The appellate court reviewed several factors: the ADES revealed that defendant had been arrested for DUI on two prior occasions, her total household income was $11,000 per year, the circuit court indicated that the fine could be satisfied upon defendant’s completion of the SWAP program and calculated additional fines mandated under the Violent Crime Victims Assistance Fund (725 ILCS 240/10(b) (West 2004) as well as the LEADS Maintenance Fund and the Traffic and Criminal Conviction Surcharge Fund (730 ILCS 5/5-9-1(c) (West 2004). The court also assessed a fee of $200 pursuant to the DUI statute mandating a fee for subsequent offenses (625 ILCS 5/11-501(j) (West 2004), a fee of $100 pursuant to the Trauma Center Fund (730 ILCS 5/5-9-1(c-5) (West 2004)), and several smaller fees to cover the State’s costs of prosecuting her offenses. The court noted that penalties imposed pursuant to the Violent Crime Victims Assistance Fund and the Traffic and Criminal Conviction Surcharge Fund are mandatory, and are not within a circuit court’s discretion. See People v. Rinaldi, 179 Ill. App. 3d 539, 545, 534 N.E.2d 515, 128 Ill. Dec. 333 (1989); People v. Wisotzke, 204 Ill. App. 3d 44, 51, 561 N.E.2d 1310, 149 Ill. Dec. 614 (1990).

The appellate court reviewed defendant’s driving history and the particular facts of this case. In this case, defendant committed her third DUI offense in 10 years. Defendant caused an accident that resulted in damage to her vehicle and another’s vehicle, as well as bodily harm to a witness.

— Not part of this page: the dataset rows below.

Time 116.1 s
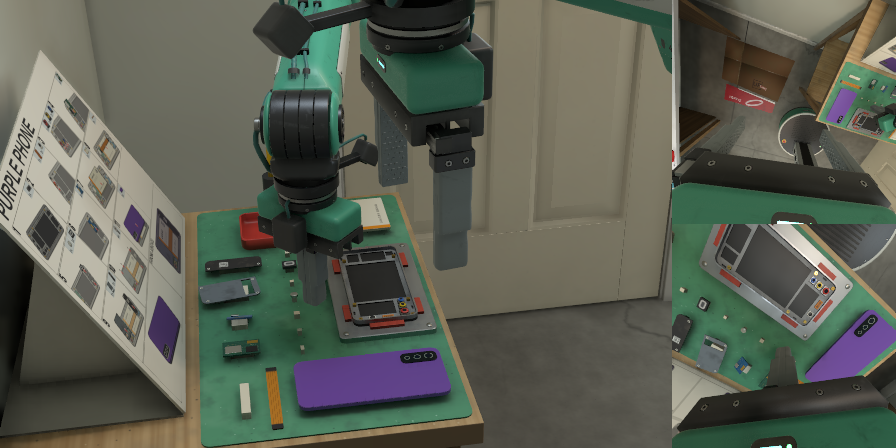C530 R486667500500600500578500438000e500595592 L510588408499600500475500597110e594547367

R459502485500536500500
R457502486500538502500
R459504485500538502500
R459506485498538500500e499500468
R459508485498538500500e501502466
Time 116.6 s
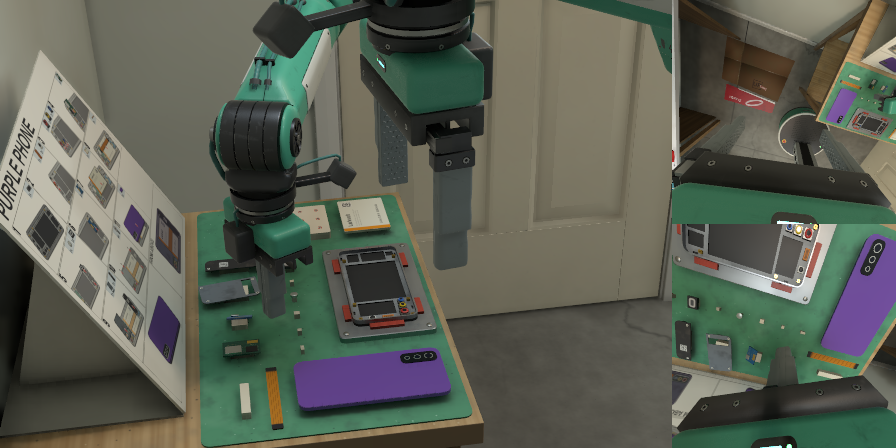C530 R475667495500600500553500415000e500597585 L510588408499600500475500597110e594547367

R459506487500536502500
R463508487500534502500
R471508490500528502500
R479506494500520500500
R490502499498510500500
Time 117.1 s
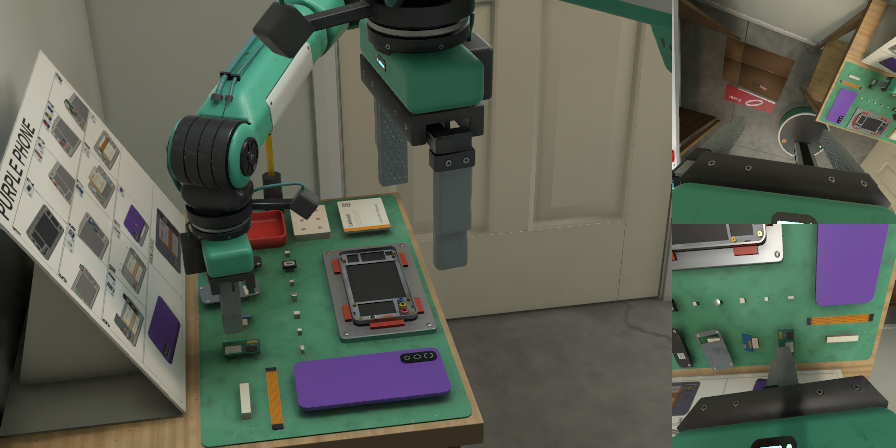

The appellate court recognized that the trial court was aware of defendant’s financial situation, and agreed with the State’s recommendation that defendant could satisfy the fine by participating in SWAP. The appellate could not conclude that the court’s imposition of $1,046.50 in statutory, mandatory fees constituted an abuse of discretion. Accordingly, the appellate court upheld the circuit court’s sentencing order.

The appellate court affirmed the judgment of the circuit court as to defendant’s conviction for DUI and the sentence imposed for that offense, reversed her conviction for failure to reduce speed, and directed the clerk of the circuit court to amend the mittimus to reflect that defendant was convicted only of DUI and sentenced pursuant to that count.